Klare (Sicht-)Verhältnisse
Thomas Geuder
13. de març 2013
Das Haus G in Inning bei München öffnet sich zum nahe gelegenen Ammersee, der Teil des bayrischen Fünfseelandes ist. (Foto: Brigida González)
Ein Fenster hat gemeinhin die Aufgabe, Licht und Luft hinein zu lassen und trotzdem eine (thermische wie psychologische) Grenze zwischen drinnen und draussen zu sein. Was aber passiert, wenn das Fenster als solches fast nicht mehr zu sehen ist? Das Haus G am Ammersee gibt eine Antwort.
Der Weg, den das Fenster in der Architektur bis heute durchlaufen hat, ist schon erstaunlich. Einst war es die notwendige Öffnung der Mauer zur Belüftung, doch mit der Erfindung des Glases avancierte es vergleichsweise schnell zum wichtigen Stilelement. Ihr Übriges tat die Bautechnik zu dieser Entwicklung: Immer gewagtere Konstruktionen führten im Laufe der Jahrhunderte zu immer weniger Wand und immer grösseren Fensterflächen. Bis schliesslich die Wand völlig überflüssig und Anfang des 20. Jahrhunderts durch die vorgehängte Glasfassade ersetzt wurde. Soweit im Schnelldurchlauf die Baugeschichte des Fensters. Heute sind Glasfassaden gängiges Ausdrucksmittel der Fassadengestaltung, mit all seinen Vor- (Helligkeit, Wertigkeit, Philosophie der Transparenz etc.) und Nachteilen (solare Erwärmung, Notwendigkeit der Verschattung wegen Bildschirmarbeit, Klimatisierung etc.). Im Wohnungsbau allerdings hat sich die Glasfassade allerhöchstens beim Wintergarten durchsetzen können. Das Zuhause ist eben doch ein Ort des Zurückziehens. Hier soll die Grenze zwischen privat und öffentlich deutlich vollzogen werden können – und das geht nun mal am besten mit der altehrwürdigen, undurchsichtigen Wand.
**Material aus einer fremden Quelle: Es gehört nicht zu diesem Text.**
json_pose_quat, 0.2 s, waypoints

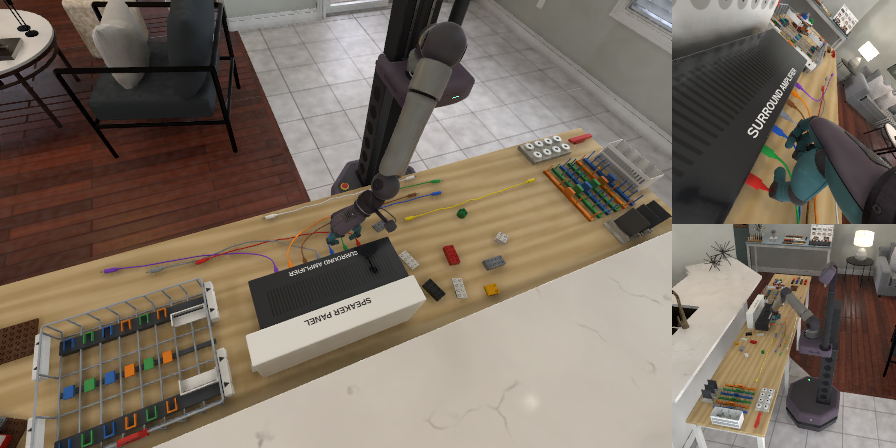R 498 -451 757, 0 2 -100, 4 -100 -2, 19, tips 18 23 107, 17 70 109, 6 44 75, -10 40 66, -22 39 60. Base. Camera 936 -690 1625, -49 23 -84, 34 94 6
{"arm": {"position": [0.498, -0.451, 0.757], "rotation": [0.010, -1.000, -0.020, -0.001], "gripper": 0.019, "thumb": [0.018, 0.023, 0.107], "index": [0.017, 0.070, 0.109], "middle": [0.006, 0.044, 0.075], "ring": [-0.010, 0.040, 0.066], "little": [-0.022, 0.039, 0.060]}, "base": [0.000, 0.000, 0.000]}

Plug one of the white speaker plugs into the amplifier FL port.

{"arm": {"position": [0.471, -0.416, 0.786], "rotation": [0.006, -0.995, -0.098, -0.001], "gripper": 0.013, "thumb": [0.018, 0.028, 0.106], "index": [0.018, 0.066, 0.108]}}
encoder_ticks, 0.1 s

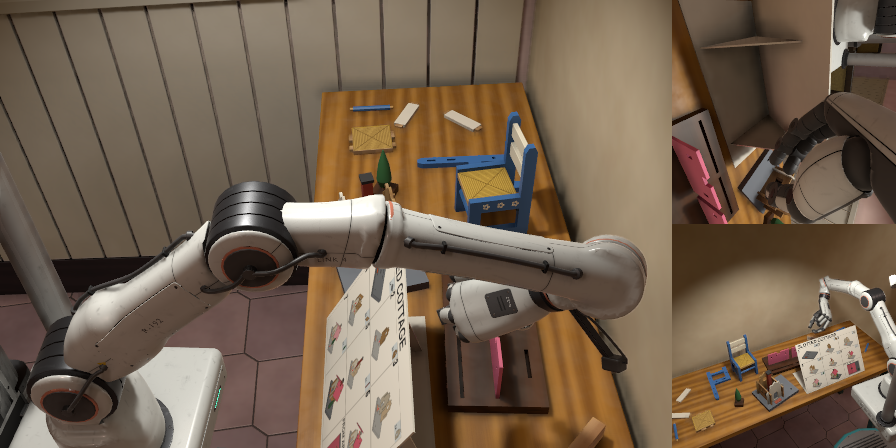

Die klassische Moderne mit ihrer gänzlich revolutionierten Sicht auf die Statik – Stichwort: Domino Haus, also ein von statischen Zwängen frei gestaltbarer Grundriss – hat noch etwas anderes hervorgebracht, nämlich den fliessenden Raum, d. h. die räumliche Kontinuität im Gebäude. Innenräume konnten nun nahezu grenzenlos den Bedürfnissen des Bewohners angepasst werden – ein wichtiger Aspekt für Otto Häuslebauer, der im Leben schliesslich nicht allzu oft ein eigenes Haus baut. Von den architektonischen Errungenschaften dieser Zeit zehren wir noch heute, und so ist es im Wohnungsbau vor allem wichtig, das richtige und höchst individuelle Gleichgewicht von offen und geschlossen zu finden, durch die richtige Anordnung von Mauer da, wo Blicke unerwünscht, und Fensteröffnung dort, wo Lichteinfall sowie Ausblick gewollt sind.
Innen- und Aussenraum fliessen ineinander – die Grenze zwischen beiden wird lediglich durch eine schmale Linie im Boden markiert. (Foto: Brigida González)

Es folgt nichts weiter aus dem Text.